- Born: 1906 Qus, Egypt
- Died: 27 April 1992 (aged 85–86)
- Education: University of Birmingham
- Occupations: Psychologist, Educator
- Known for: Pioneering Egyptian psychology, introducing "mental health" to Arabic, efforts at UNESCO
- Awards: State Appreciation Award, Order of Merit, Order of Alfonso X the Wise

= Abdul Aziz El Koussy =

Abdul Aziz Hamed El Koussy (عبد العزيز القوصي; 1906 - 27 April 1992) was an Egyptian psychologist, nicknamed the "Dean of Arab Psychology." He was a recipient of the State Appreciation Award, a representative of Egypt at UNESCO, and a member of numerous specialized national councils. He also established several academic higher education and exemplary educational fields.

== Early life and education ==
Born in Qus, Egypt, in 1906, El Koussy began his education by memorizing the Quran. He later moved to Asyut, where he completed his primary and secondary schooling. In 1928, he graduated at the top of his class from the Higher Teachers' Institute in Cairo. His academic excellence earned him a scholarship from the Ministry of Education to study in England.

He pursued his higher education at the University of Birmingham and later in London, earning a Bachelor's degree in psychology in 1932, a Master's degree in 1933, and a PhD in the philosophy of psychology in 1934. He also became a fellow of the British Psychological Society in 1934 and was later granted an honorary fellowship in psychology from Montevideo, Uruguay, in 1954.

== Career ==
Abdul Aziz Hamed El Koussy founded the first Egyptian school for psychology and established the country's first psychological clinic. He is credited with introducing the term "mental health" into Arabic and authoring Foundations of Mental Health, a key text translated into several languages. El Koussy mentored numerous prominent psychologists and contributed to curriculum development in Sudan and educational reform in Libya.

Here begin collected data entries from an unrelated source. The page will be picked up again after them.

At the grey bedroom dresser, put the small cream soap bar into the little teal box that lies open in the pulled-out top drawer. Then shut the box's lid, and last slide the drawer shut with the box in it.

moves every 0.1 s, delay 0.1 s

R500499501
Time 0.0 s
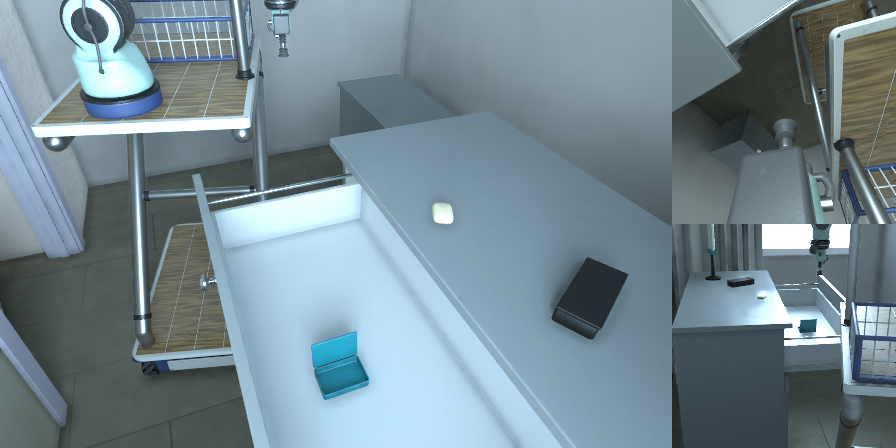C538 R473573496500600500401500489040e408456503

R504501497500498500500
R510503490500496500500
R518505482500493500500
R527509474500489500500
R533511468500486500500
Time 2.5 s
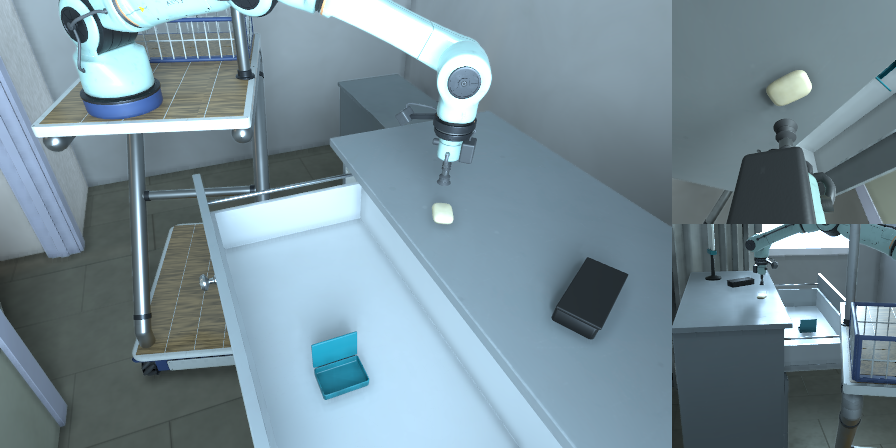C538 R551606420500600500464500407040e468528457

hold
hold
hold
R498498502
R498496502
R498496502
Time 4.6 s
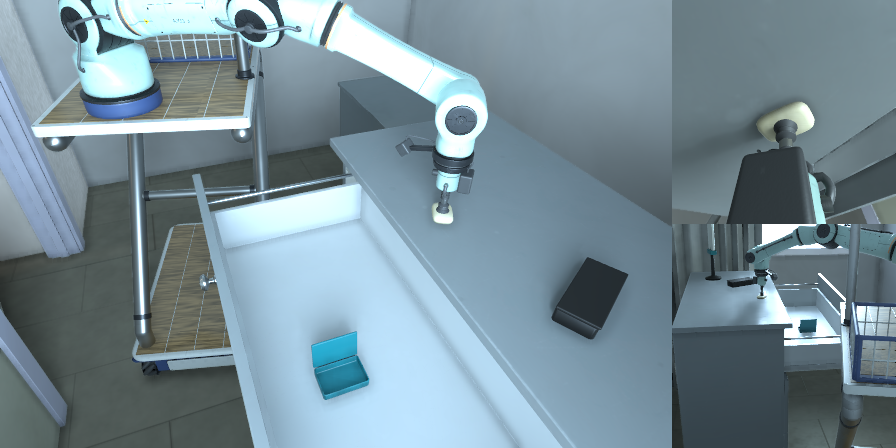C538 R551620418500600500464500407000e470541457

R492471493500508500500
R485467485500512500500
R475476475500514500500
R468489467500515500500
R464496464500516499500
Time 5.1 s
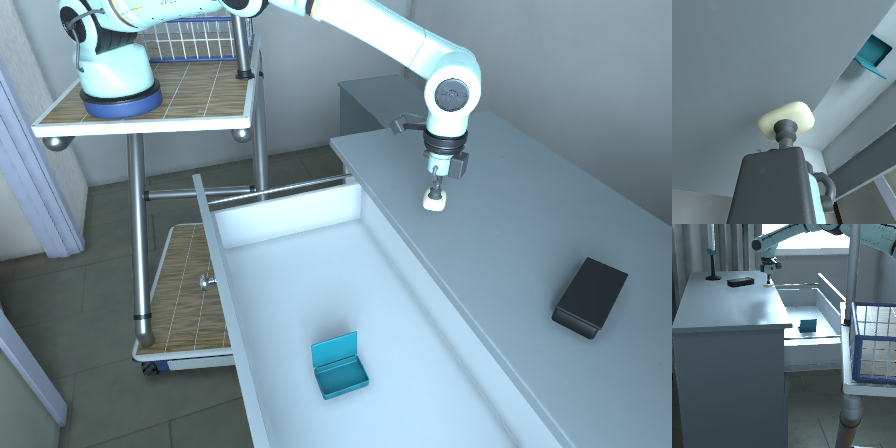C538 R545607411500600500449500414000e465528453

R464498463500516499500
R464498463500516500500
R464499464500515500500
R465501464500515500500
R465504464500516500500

El Koussy held a long and influential career at UNESCO, where he served as Egypt's representative and later as the permanent delegate. His efforts were key in making Arabic an official language at UNESCO in 1961. He also directed the Regional Center for Training Senior Education Officials in Beirut and participated in several international committees, including the one for education development in Madrid.

== Honors and awards ==
Abdul Aziz Hamed El Koussy's contributions were widely recognized through numerous awards and decorations. He was granted the State Appreciation Award in Human Sciences from President Anwar El Sadat in 1980, along with the Order of Merit. His international recognition includes Spain's Order of Alfonso X the Wise, bestowed upon him for his participation in the international committee for educational development. He also received the Order of Knight from Uruguay, the Syrian Order of Merit, and the Lebanese Order of the Cedar, in addition to decorations from Iraq, Jordan, Sudan, Libya, Morocco, and Mauritania.